The debate will be sparked again, as their troubled relationship is examined in a new biopic, The Beautiful and the Damned. Keira Knightley is said to be in negotiations to play the lead.
Zelda was a leading light of the roaring Twenties, and Fitzgerald was the era's most brilliant writer. When the two married in 1920, they were seen as the perfect society couple. But their marriage was far from ordinary – thanks, in part, to Zelda's outrageous behaviour and schizophrenia. Some literary experts suggest that it was her influence that led Fitzgerald into spiralling fits of jealously and alcoholism.
But Cathia Jenainati, associate professor of English writing at Warwick University, said: "It was Ernest Hemingway, who was friends with Fitzgerald, who started this myth that Fitzgerald's loss of social control resulted from Zelda's influence over him... But I think it is too simplistic to draw a connection between male genius and female influence. His writing did suffer but I'm not sure it was because of her influence."
The film is written by Hanna Weg, who also wrote Enigma, and directed by Nick Cassavetes.
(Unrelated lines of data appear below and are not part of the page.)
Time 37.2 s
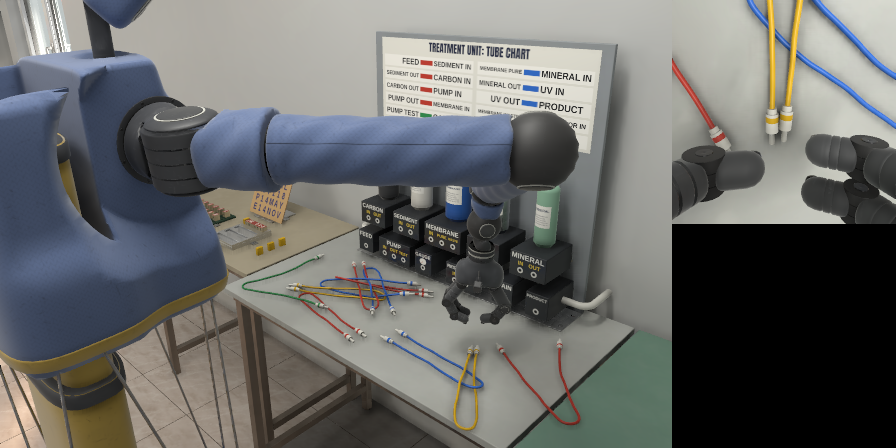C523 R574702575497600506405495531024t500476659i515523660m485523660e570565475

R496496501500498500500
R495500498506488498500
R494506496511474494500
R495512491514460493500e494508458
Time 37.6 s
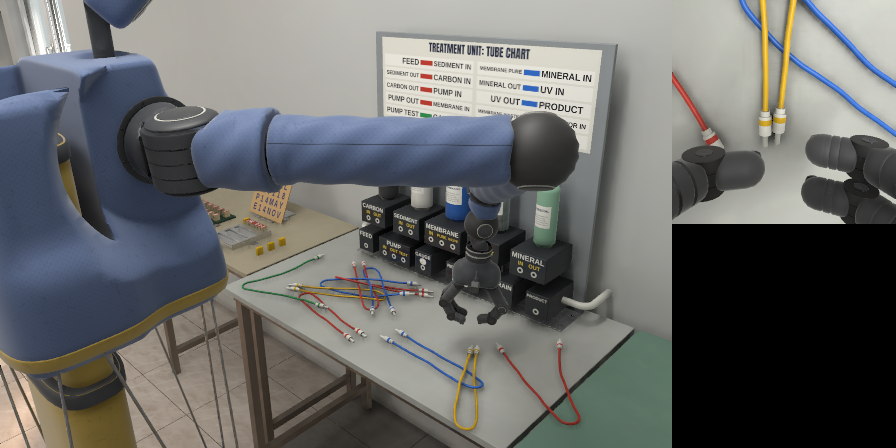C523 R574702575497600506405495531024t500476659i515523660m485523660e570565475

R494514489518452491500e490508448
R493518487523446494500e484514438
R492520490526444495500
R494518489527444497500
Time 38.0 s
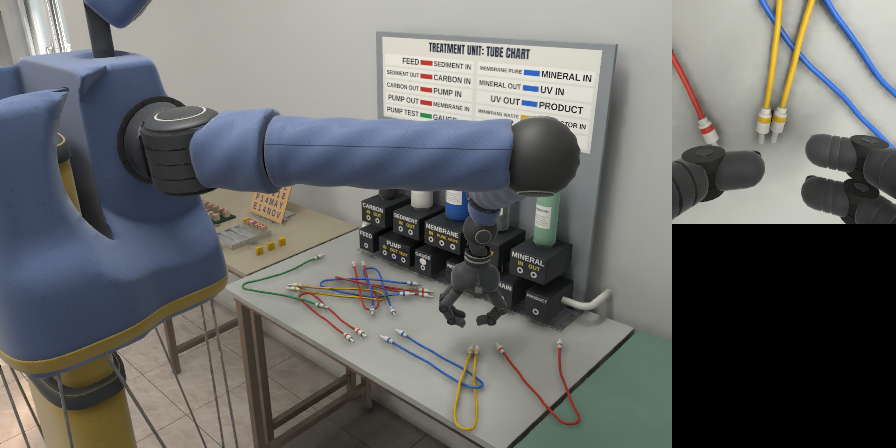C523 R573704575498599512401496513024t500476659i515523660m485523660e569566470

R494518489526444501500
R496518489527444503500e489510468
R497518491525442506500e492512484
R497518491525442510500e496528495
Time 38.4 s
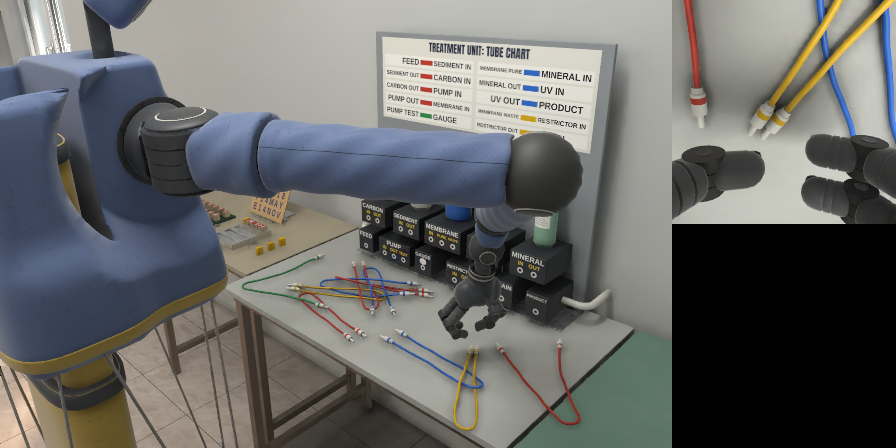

It is to begin shooting in April, although the role of Fitzgerald has not yet been cast.
The film's title is taken from Fitzgerald's second novel, which tells the story of Anthony Patch, an alcoholic socialite, and his wife Gloria. On its publication in 1922 it was hailed as a searing portrait of the eastern American elite of the Jazz Age.
Zelda grew up in a wealthy Southern family. Soon after finishing high school, she met Fitzgerald at a dance, and although he is said to have professed his infatuation, she continued seeing other men. After marrying, they spent the early part of the 1920s as literary celebrities in New York.
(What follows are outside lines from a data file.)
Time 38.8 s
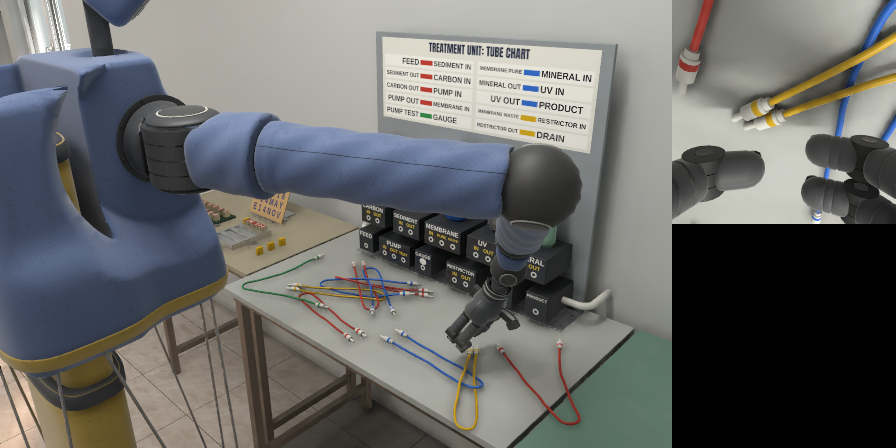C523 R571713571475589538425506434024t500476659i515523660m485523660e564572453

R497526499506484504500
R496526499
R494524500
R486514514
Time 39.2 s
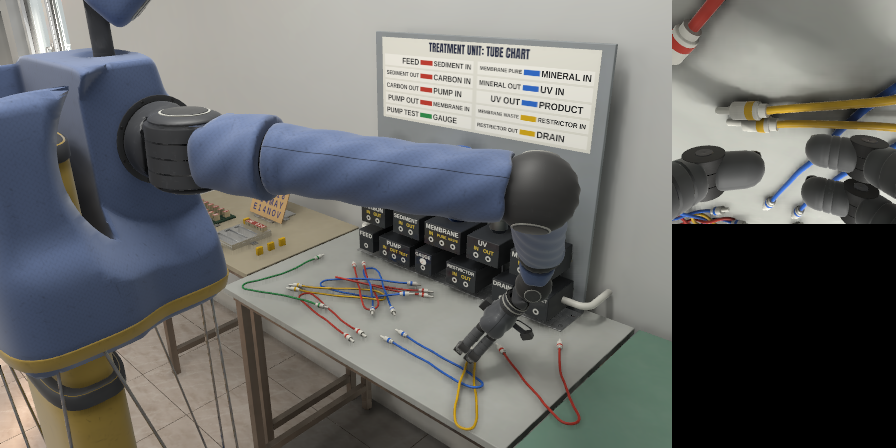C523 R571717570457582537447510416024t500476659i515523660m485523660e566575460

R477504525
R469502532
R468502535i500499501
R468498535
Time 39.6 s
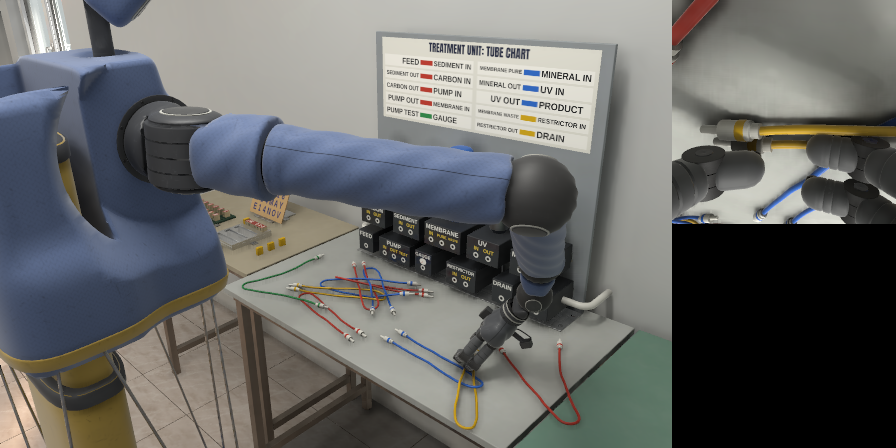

The strain of their union allegedly led Scott to increased alcoholism, with some noting that he never regained the critical acclaim he received for his celebrated third novel, The Great Gatsby, published in 1925. It also inflamed Zelda's mental instability, leading to her admittance to a sanatorium in 1930.
Feminists, however, have championed Zelda as a woman who stood up to an emotionally abusive partner.
While in a clinic in Maryland, Zelda wrote the novel Save me the Waltz. Fitzgerald was incensed that she had used some real-life material from their marriage even though he did the same for Tender Is The Night, in 1934. Both books presented contrasting yet insightful portrayals of their troubled marriage.